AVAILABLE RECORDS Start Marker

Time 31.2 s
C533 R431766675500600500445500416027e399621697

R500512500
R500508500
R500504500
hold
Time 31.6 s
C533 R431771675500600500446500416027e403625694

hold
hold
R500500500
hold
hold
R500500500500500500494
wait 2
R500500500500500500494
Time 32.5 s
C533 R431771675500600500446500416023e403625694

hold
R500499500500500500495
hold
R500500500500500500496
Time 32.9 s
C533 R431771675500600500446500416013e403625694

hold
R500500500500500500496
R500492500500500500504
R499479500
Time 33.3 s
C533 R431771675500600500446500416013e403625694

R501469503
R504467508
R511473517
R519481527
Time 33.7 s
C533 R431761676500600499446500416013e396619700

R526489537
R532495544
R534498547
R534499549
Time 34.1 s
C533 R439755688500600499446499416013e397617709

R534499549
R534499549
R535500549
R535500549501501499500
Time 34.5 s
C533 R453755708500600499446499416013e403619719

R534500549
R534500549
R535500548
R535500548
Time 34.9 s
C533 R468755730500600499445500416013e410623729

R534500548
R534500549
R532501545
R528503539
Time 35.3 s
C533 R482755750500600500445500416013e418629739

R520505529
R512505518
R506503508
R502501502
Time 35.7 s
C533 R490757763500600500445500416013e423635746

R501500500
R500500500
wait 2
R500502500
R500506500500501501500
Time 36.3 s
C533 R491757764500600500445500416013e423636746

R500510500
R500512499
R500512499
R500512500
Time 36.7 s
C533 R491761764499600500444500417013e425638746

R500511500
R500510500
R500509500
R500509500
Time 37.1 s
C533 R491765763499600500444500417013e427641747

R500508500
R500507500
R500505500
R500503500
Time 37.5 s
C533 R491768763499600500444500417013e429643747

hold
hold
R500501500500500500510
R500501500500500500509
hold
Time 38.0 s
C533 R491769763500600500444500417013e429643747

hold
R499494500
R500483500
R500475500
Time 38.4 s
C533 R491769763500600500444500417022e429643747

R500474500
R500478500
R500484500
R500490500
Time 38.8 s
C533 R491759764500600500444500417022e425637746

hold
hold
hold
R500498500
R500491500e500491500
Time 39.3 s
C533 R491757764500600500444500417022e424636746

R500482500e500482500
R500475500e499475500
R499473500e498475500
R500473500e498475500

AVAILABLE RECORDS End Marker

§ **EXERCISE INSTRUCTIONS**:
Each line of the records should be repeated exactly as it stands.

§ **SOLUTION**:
Time 31.2 s
C533 R431766675500600500445500416027e399621697

R500512500
R500508500
R500504500
hold
Time 31.6 s
C533 R431771675500600500446500416027e403625694

hold
hold
R500500500
hold
hold
R500500500500500500494
wait 2
R500500500500500500494
Time 32.5 s
C533 R431771675500600500446500416023e403625694

hold
R500499500500500500495
hold
R500500500500500500496
Time 32.9 s
C533 R431771675500600500446500416013e403625694

hold
R500500500500500500496
R500492500500500500504
R499479500
Time 33.3 s
C533 R431771675500600500446500416013e403625694

R501469503
R504467508
R511473517
R519481527
Time 33.7 s
C533 R431761676500600499446500416013e396619700

R526489537
R532495544
R534498547
R534499549
Time 34.1 s
C533 R439755688500600499446499416013e397617709

R534499549
R534499549
R535500549
R535500549501501499500
Time 34.5 s
C533 R453755708500600499446499416013e403619719

R534500549
R534500549
R535500548
R535500548
Time 34.9 s
C533 R468755730500600499445500416013e410623729

R534500548
R534500549
R532501545
R528503539
Time 35.3 s
C533 R482755750500600500445500416013e418629739

R520505529
R512505518
R506503508
R502501502
Time 35.7 s
C533 R490757763500600500445500416013e423635746

R501500500
R500500500
wait 2
R500502500
R500506500500501501500
Time 36.3 s
C533 R491757764500600500445500416013e423636746

R500510500
R500512499
R500512499
R500512500
Time 36.7 s
C533 R491761764499600500444500417013e425638746

R500511500
R500510500
R500509500
R500509500
Time 37.1 s
C533 R491765763499600500444500417013e427641747

R500508500
R500507500
R500505500
R500503500
Time 37.5 s
C533 R491768763499600500444500417013e429643747

hold
hold
R500501500500500500510
R500501500500500500509
hold
Time 38.0 s
C533 R491769763500600500444500417013e429643747

hold
R499494500
R500483500
R500475500
Time 38.4 s
C533 R491769763500600500444500417022e429643747

R500474500
R500478500
R500484500
R500490500
Time 38.8 s
C533 R491759764500600500444500417022e425637746

hold
hold
hold
R500498500
R500491500e500491500
Time 39.3 s
C533 R491757764500600500444500417022e424636746

R500482500e500482500
R500475500e499475500
R499473500e498475500
R500473500e498475500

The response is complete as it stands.